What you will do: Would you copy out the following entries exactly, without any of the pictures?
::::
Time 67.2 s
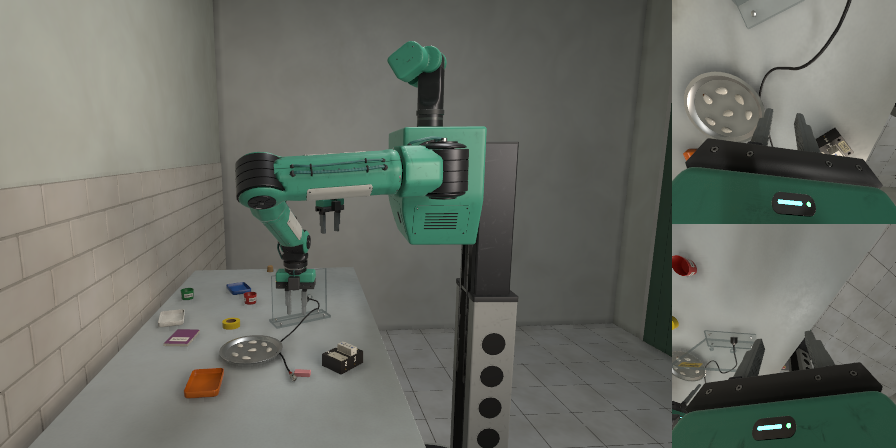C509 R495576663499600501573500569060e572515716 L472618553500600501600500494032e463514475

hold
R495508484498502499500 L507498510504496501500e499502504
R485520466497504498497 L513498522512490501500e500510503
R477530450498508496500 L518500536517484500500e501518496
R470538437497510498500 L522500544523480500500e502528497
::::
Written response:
Time 67.2 s
C509 R495576663499600501573500569060e572515716 L472618553500600501600500494032e463514475

hold
R495508484498502499500 L507498510504496501500e499502504
R485520466497504498497 L513498522512490501500e500510503
R477530450498508496500 L518500536517484500500e501518496
R470538437497510498500 L522500544523480500500e502528497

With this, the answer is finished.